I handed him a small brown paper bag. "Mommy made some fish for you," I mumbled, and handed the bag to him. He accepted the bag, and pulled out two packages wrapped in white translucent waxed paper. He unwrapped one. "Ooo, Fish", he said. His expression conveyed that this was an important thing, and that I was somehow, I was special for bringing it to him. "Where is it from? What kind?"

"It’s Pike," I replied, "From down the river."

"Who caught it?"

"Daddy caught it. Down past the rapids, in the weedbed near the beach."

We both knew that place; we had traveled the river and each bend, each weed bed was as familiar to us as the cupboards of our homes.
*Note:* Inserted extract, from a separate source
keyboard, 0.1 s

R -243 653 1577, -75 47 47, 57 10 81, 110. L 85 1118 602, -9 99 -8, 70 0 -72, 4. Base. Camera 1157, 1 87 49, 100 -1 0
For others who travel the river, that spot is on the east side of Henderson Lake, a small sand beach now used by hunters in the fall as a moose hunt campground.

Again we entered a moment of silence, as he broke a fillet into two. "Have some with me," and he handed me a small piece. "I already ate," I said, "we had it for supper." He offered it again, urging the fragment towards me, "Have just a little piece with me; its better to eat together." I took it and ate it.

For some seconds, we chewed, and swallowed. "It’s good." The short sentence trailed off, almost a whisper. I watched him break off another piece, which he handed to me. I accepted it. He broke of one for himself, and as he did, I saw tears in his eyes. The first tears I had ever seen in those eyes, and the last. My own eyes welled with the same warm water. He rolled onto his back, looked at me, and his hand motioned, "Eat." He placed his own piece into his mouth, and chewed. I did the same.

He looked up, past the hospital ceiling towards a sky he saw in his mind, "We used to camp there, on that beach, it is a good place for a break; to cook." He wiped his lips, and then his eyes; first one, and then the other. "Across the river, there is a small bay; behind the island. It’s another good place to fish." And he told me a story of a fish he had caught there, and how he had used a green line and a sucker to catch it, and how it had flopped in the canoe. He told me one more; of a bear on a rock, just down the river a bit.

Our tears had passed, and he asked me about school, and what it was like outside. I do not remember what else we talked about, or when, or how I left. But it was the last time we ate together, and talked of fishing and hunting, of canoeing and camping. I saw him one more time; two days before the end. He was unaware.

We had shared a fish. Looking back at it now, it was an act of communion. A final sharing of knowledge, and being together. A passing. The basis of that communion was the river, and the life and lifestyle it provided. Two people connecting, two adjacent generations. Two ages of humanity; one moving into the past, one into the future, bound together by memories of a river. Saying goodbye.

This little story illustrates the central significance of the environment in many Native American lives. When in the last days of life, a man remembers and shares life and experience in the context and framework of a river, we begin to understand the subtle, yet vital interweaving of ecology and being, a fundamental entity in personal and social identity.